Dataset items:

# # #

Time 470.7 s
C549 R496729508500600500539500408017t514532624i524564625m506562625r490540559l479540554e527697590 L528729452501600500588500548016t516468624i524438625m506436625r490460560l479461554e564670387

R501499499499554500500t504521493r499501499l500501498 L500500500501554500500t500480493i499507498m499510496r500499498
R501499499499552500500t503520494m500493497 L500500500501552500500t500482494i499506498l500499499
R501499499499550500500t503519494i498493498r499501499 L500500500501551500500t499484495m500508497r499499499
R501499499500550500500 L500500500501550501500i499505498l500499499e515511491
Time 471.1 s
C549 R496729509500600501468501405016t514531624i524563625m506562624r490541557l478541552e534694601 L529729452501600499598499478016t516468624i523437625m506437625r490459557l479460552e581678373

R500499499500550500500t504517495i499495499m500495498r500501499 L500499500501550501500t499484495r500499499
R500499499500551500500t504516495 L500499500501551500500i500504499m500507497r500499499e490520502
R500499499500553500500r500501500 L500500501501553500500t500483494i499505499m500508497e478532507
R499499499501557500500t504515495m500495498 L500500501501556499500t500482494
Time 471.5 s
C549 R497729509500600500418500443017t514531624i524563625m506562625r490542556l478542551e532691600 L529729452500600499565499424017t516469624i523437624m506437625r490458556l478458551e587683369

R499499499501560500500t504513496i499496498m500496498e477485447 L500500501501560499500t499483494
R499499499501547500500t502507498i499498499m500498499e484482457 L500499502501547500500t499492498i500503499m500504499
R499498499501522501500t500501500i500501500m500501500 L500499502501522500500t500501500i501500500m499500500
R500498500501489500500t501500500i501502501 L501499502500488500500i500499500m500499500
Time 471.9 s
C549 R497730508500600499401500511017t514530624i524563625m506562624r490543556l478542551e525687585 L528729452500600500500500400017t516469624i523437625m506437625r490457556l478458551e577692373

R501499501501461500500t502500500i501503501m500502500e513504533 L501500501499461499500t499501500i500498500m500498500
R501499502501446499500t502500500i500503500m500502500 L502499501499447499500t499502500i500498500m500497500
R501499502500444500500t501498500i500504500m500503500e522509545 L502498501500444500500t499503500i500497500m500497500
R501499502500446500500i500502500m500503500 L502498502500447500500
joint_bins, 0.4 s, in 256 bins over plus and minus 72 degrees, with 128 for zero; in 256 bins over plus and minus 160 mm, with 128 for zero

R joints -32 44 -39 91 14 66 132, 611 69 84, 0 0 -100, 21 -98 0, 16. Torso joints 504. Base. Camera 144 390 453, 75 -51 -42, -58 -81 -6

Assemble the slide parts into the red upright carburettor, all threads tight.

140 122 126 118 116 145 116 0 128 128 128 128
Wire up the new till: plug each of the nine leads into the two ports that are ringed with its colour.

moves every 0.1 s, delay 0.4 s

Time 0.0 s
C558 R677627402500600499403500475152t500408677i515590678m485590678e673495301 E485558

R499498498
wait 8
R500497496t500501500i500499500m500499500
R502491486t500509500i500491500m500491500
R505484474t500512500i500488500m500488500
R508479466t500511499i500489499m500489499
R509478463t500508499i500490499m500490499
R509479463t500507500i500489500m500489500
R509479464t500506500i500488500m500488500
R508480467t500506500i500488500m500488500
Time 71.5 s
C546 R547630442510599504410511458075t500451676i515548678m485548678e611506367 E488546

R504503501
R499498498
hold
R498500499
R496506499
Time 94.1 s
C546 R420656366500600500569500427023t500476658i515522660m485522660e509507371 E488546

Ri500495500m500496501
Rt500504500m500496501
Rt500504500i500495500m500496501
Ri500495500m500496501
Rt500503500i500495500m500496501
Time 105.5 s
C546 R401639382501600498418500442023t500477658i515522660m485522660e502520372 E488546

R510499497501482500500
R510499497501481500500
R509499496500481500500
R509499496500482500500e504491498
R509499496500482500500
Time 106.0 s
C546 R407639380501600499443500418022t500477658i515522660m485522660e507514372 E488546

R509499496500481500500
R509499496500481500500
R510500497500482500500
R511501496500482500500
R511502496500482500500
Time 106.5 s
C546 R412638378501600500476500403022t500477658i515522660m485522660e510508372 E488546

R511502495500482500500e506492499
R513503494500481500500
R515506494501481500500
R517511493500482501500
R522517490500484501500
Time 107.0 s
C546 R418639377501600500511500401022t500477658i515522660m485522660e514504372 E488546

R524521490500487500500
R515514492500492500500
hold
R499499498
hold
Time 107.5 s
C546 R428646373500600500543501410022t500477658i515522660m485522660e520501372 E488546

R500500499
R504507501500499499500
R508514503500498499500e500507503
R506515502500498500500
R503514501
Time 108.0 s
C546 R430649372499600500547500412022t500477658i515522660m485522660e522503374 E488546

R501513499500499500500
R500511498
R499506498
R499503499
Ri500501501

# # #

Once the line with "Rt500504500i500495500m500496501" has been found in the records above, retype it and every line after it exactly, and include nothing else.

Rt500504500i500495500m500496501
Ri500495500m500496501
Rt500503500i500495500m500496501
Time 105.5 s
C546 R401639382501600498418500442023t500477658i515522660m485522660e502520372 E488546

R510499497501482500500
R510499497501481500500
R509499496500481500500
R509499496500482500500e504491498
R509499496500482500500
Time 106.0 s
C546 R407639380501600499443500418022t500477658i515522660m485522660e507514372 E488546

R509499496500481500500
R509499496500481500500
R510500497500482500500
R511501496500482500500
R511502496500482500500
Time 106.5 s
C546 R412638378501600500476500403022t500477658i515522660m485522660e510508372 E488546

R511502495500482500500e506492499
R513503494500481500500
R515506494501481500500
R517511493500482501500
R522517490500484501500
Time 107.0 s
C546 R418639377501600500511500401022t500477658i515522660m485522660e514504372 E488546

R524521490500487500500
R515514492500492500500
hold
R499499498
hold
Time 107.5 s
C546 R428646373500600500543501410022t500477658i515522660m485522660e520501372 E488546

R500500499
R504507501500499499500
R508514503500498499500e500507503
R506515502500498500500
R503514501
Time 108.0 s
C546 R430649372499600500547500412022t500477658i515522660m485522660e522503374 E488546

R501513499500499500500
R500511498
R499506498
R499503499
Ri500501501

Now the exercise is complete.